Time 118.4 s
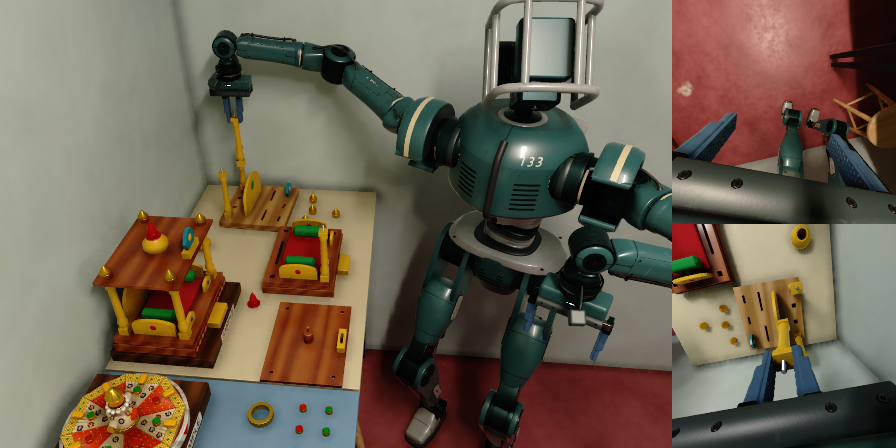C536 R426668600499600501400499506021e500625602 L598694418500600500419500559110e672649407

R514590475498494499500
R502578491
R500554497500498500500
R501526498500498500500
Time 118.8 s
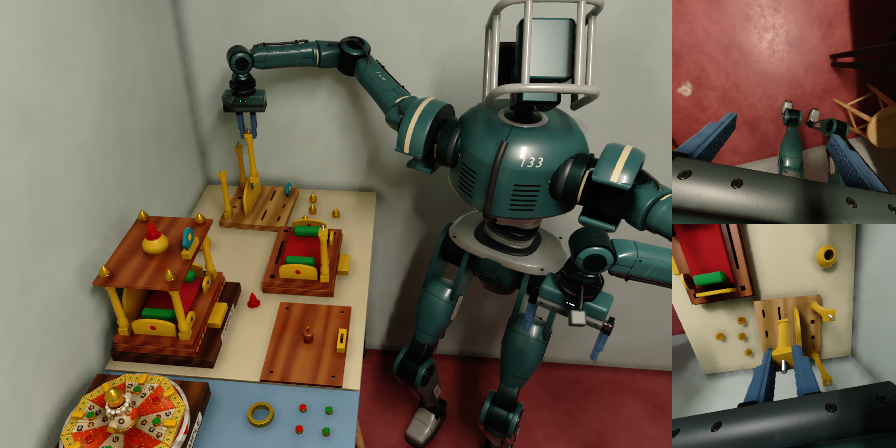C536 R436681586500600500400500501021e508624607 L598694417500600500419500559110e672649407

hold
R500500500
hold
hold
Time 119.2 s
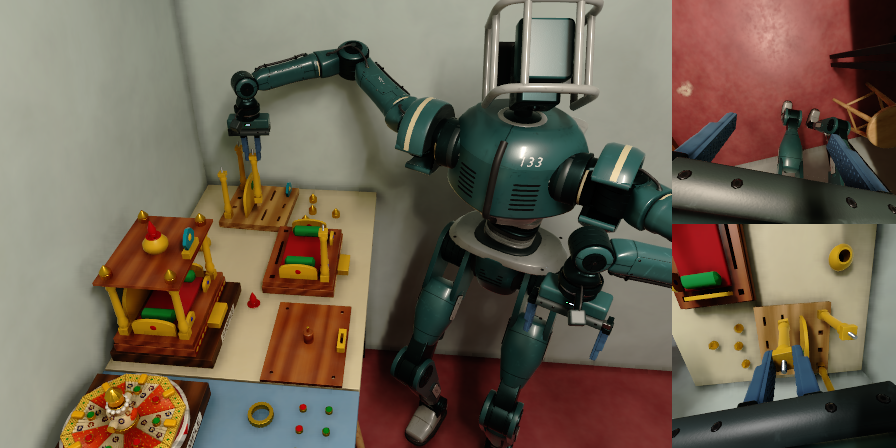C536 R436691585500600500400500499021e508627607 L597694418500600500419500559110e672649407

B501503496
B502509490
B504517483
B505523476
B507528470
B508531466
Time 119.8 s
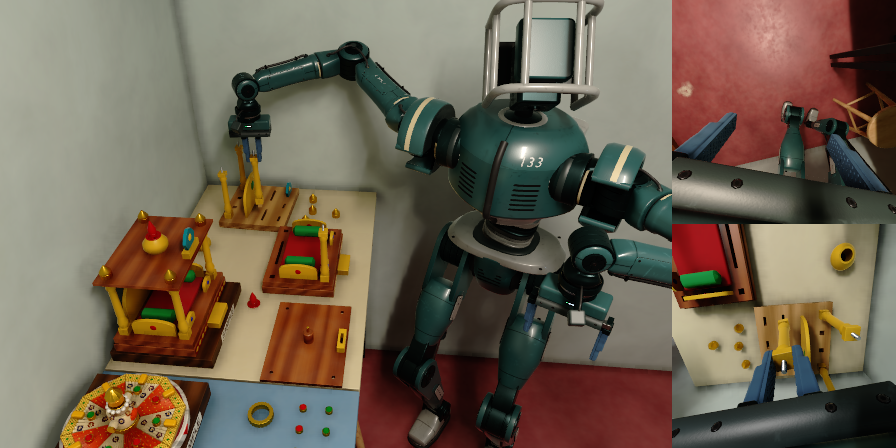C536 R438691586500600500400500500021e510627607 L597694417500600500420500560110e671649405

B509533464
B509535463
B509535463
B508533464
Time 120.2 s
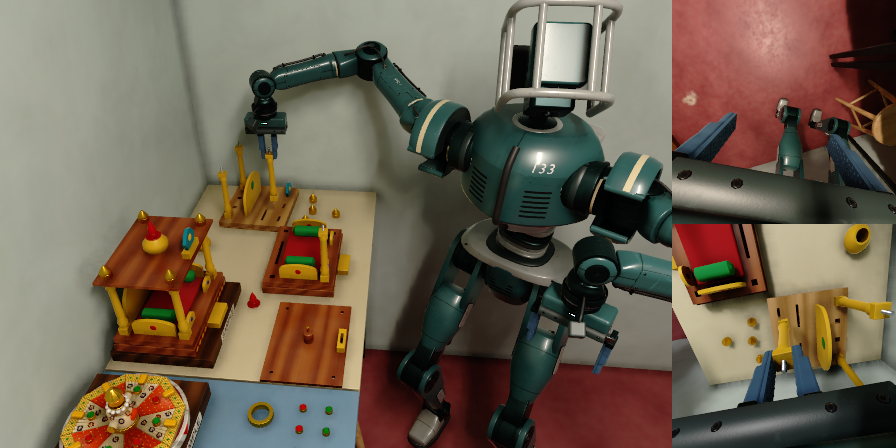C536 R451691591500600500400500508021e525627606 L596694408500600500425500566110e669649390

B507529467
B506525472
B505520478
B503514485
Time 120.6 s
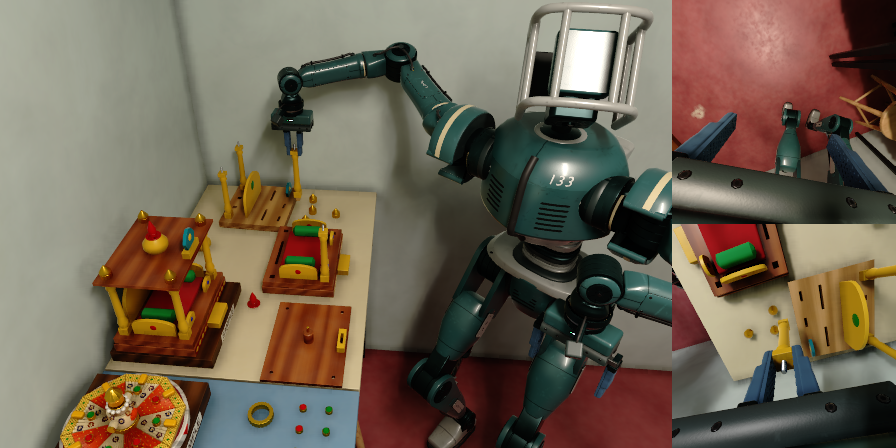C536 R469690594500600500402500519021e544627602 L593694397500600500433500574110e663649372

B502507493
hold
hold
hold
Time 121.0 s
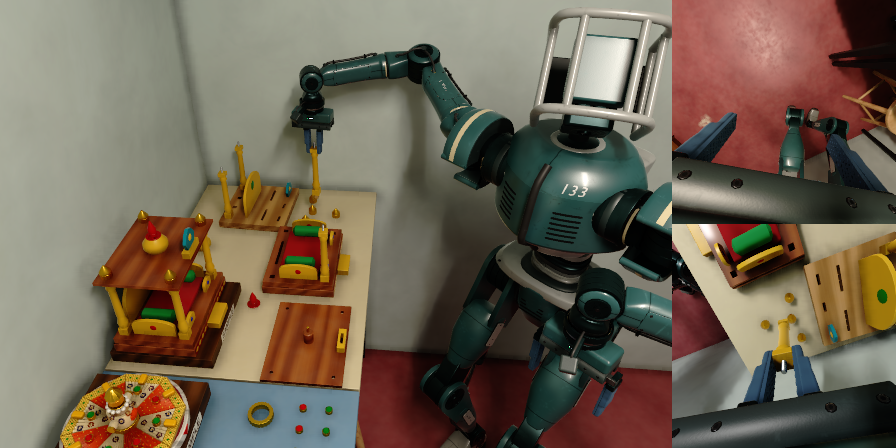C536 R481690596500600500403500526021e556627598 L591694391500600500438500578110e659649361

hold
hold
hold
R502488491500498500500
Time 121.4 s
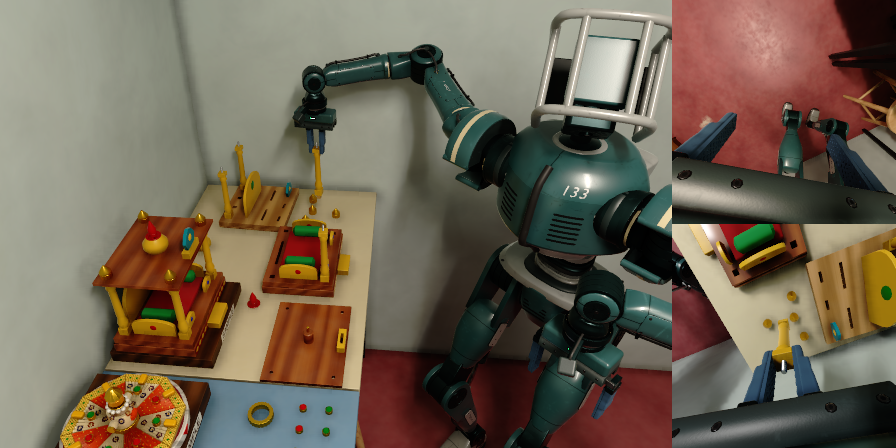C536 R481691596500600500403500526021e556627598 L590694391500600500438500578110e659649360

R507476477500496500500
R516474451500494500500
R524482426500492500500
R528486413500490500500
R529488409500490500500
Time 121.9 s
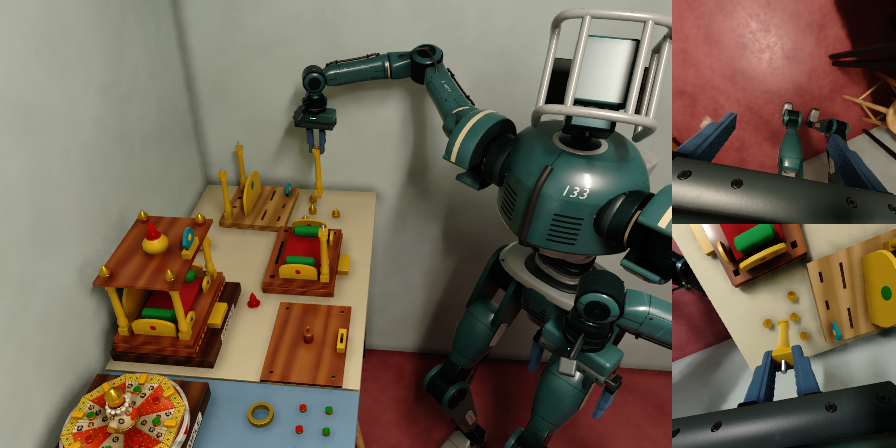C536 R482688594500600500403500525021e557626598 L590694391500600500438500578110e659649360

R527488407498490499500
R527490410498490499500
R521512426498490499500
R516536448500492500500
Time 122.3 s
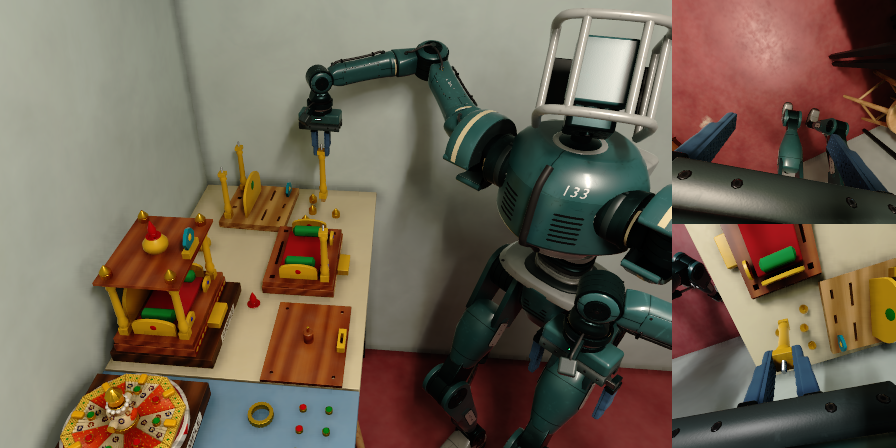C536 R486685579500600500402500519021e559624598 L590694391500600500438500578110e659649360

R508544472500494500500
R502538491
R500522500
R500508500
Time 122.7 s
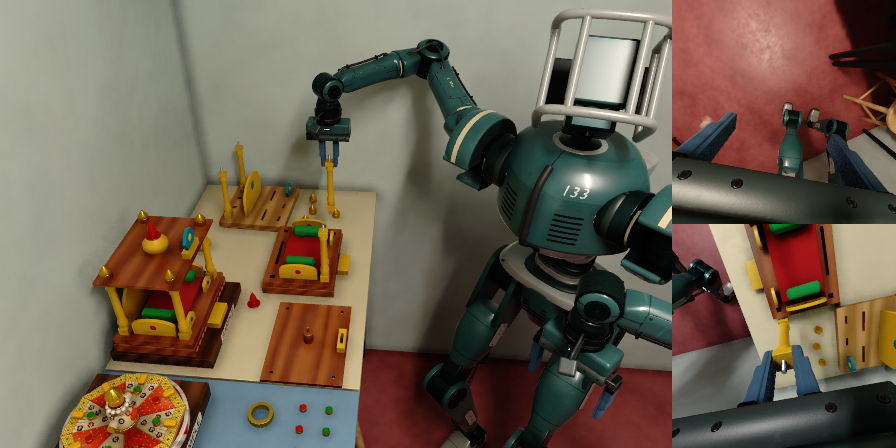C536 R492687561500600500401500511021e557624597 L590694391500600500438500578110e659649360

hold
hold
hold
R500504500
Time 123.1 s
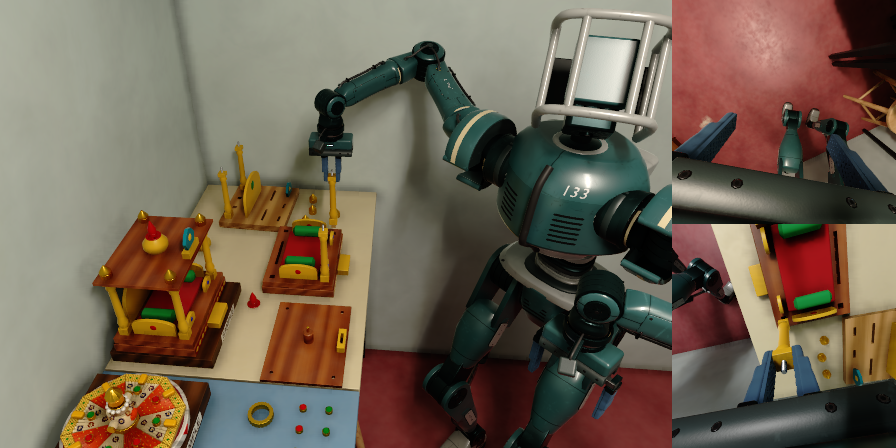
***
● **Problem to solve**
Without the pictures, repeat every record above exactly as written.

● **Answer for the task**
Time 118.4 s
C536 R426668600499600501400499506021e500625602 L598694418500600500419500559110e672649407

R514590475498494499500
R502578491
R500554497500498500500
R501526498500498500500
Time 118.8 s
C536 R436681586500600500400500501021e508624607 L598694417500600500419500559110e672649407

hold
R500500500
hold
hold
Time 119.2 s
C536 R436691585500600500400500499021e508627607 L597694418500600500419500559110e672649407

B501503496
B502509490
B504517483
B505523476
B507528470
B508531466
Time 119.8 s
C536 R438691586500600500400500500021e510627607 L597694417500600500420500560110e671649405

B509533464
B509535463
B509535463
B508533464
Time 120.2 s
C536 R451691591500600500400500508021e525627606 L596694408500600500425500566110e669649390

B507529467
B506525472
B505520478
B503514485
Time 120.6 s
C536 R469690594500600500402500519021e544627602 L593694397500600500433500574110e663649372

B502507493
hold
hold
hold
Time 121.0 s
C536 R481690596500600500403500526021e556627598 L591694391500600500438500578110e659649361

hold
hold
hold
R502488491500498500500
Time 121.4 s
C536 R481691596500600500403500526021e556627598 L590694391500600500438500578110e659649360

R507476477500496500500
R516474451500494500500
R524482426500492500500
R528486413500490500500
R529488409500490500500
Time 121.9 s
C536 R482688594500600500403500525021e557626598 L590694391500600500438500578110e659649360

R527488407498490499500
R527490410498490499500
R521512426498490499500
R516536448500492500500
Time 122.3 s
C536 R486685579500600500402500519021e559624598 L590694391500600500438500578110e659649360

R508544472500494500500
R502538491
R500522500
R500508500
Time 122.7 s
C536 R492687561500600500401500511021e557624597 L590694391500600500438500578110e659649360

hold
hold
hold
R500504500
Time 123.1 s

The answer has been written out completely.